- Kiribati is one of the world’s most vulnerable countries to the effects of climate change and sea level rise.
- The GFDRR-supported Kiribati Adaptation Program is working with communities to provide safe drinking water and strengthen coastal infrastructure.
- The program is piloting adaptation strategies to better prepare Kiribati for the future.
Straddling the equator in the middle of the Central Pacific Ocean, Kiribati is made up of 33 coral atolls spread across 3.5 million km² (1.3 million square miles) of ocean. Most of the islands are less than two kilometers wide and have an average height of 1.8 meters (6 feet) above sea level, making the country one of the most vulnerable in the world to climate change and sea level rise. With the entire population and the majority of the infrastructure located on the coast, damage and coastal erosion from high tides, storm surges, and strong winds are increasingly an issue.
King tides can wash over entire islands, causing flooding for days and contaminating drinking water supplies for weeks and even months. Through the Kiribati Adaptation Program, which is supported by the Global Facility for Disaster Reduction and Recovery and is now in its third phase, rainwater harvesting systems have now been installed in six communities in North Tarawa, Kiribati, providing a reliable – and safe – source of water.
North Tarawa, while still part of the main island of Kiribati, is only accessible by boat and remains largely subsistence-based, with residents gathering most of their food and water from their surroundings. Prolonged periods of drought, usually during La Nina years, often meant heavy rationing of water, impacting general wellbeing and agriculture. Until recently, communities used ground water from wells for all their cooking, drinking and farming needs. While usually satisfactory after boiling, ground water can become contaminated by seawater during floods and king tides, making people – especially children – sick.
Ruteta, a mother of three living in Tabonibara village, North Tarawa, knows all too well the problems that contaminated well water can bring. “A few years ago our well water got really smelly. We worried about our children, because they had diarrhea after drinking the water we boiled from the affected well,” said Ruteta.
Infant mortality in Kiribati is the highest in the Pacific Islands, at 43 deaths per thousand live births. Infantile diarrhea contributes to this high number.
“Now that we have rainwater tanks our children have fallen ill much less so that makes us very happy. There’s a big difference in the quality of rainwater compared to well-water,” said Ruteta.
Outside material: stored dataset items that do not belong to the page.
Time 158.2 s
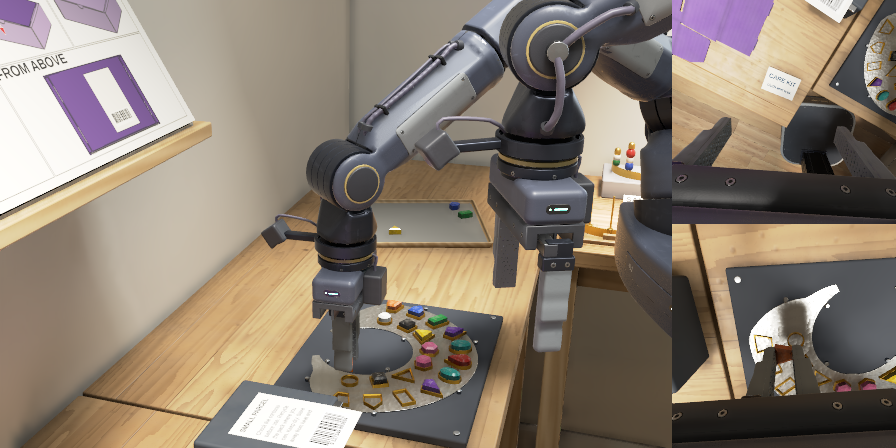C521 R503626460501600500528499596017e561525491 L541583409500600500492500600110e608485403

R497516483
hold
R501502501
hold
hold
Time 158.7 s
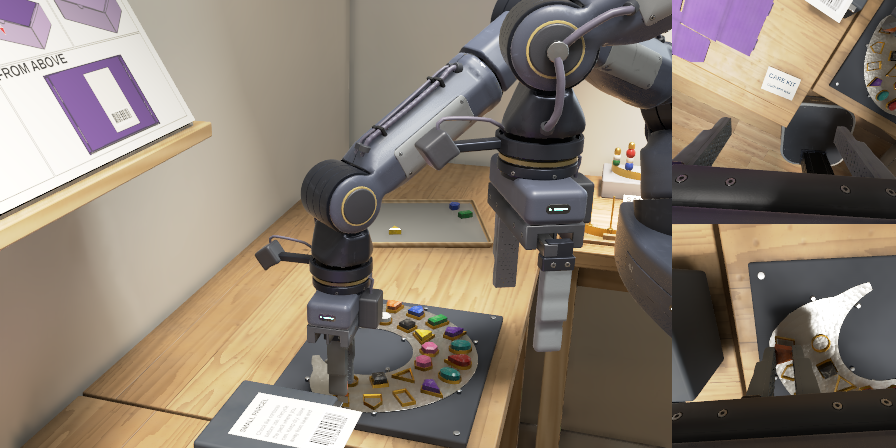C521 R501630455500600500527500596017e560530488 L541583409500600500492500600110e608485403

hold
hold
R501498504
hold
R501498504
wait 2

Rainwater harvesting systems were piloted in an earlier phase of the Kiribati Adaption Project and, after extensive consultations with local authorities and community members, the project’s team was able to design the systems, decide on the best building and locations (to be retrofitted with gutters and piping to help catch rain and direct it to the tanks), and work with each community to establish operation and maintenance committees, who are responsible for the systems and their maintenance.
“There [are] around 50 pumps on our island of North Tarawa,” said a local Government Water Technician working on the project. “The water goes straight to the tanks where it will be stored and shared among the people for the wellbeing of the people. The community will decide on how to ration the water during times of drought.”
With the rainwater harvesting systems in place, community members now have easy access to clean water, and the storage tanks mean a larger pool is available during times of drought.
“We are grateful because life is much simpler having rainwater,” said Ruteta. “When a drought comes in the future, we will be reassured that we will have drinking water stored in the tanks that we can get directly from those taps and we are happy that we won’t be in trouble.”
In its Policy Statement on Climate Change, the Government of Kiribati says: “As Kiribati cannot escape climate change, it must adapt to it.”
With that in mind, the Kiribati Adaptation Program, in place since 2003, focused first on raising awareness of the impacts and incorporating climate change into government policies, then on piloting mangrove planting and construction of seawalls.
These rainwater harvesting systems are just one of the activities being undertaken to help Kiribati better prepare and withstand climate related impacts in the future. Key coastal areas are now being protected through locally-managed adaptation plans, identifying vulnerable areas or infrastructure and mapping out ways to maintain or protect it, with small grants for activities around climate change adaptation and disaster risk reduction, together with technical support for the government’s Strategic Risk Management Unit, which oversees this work.
The Kiribati Adaptation Project and its activities are supported through the World Bank; the Governments of Australia, Japan, and Kiribati; and the Global Environment Facility, in addition to GFDRR.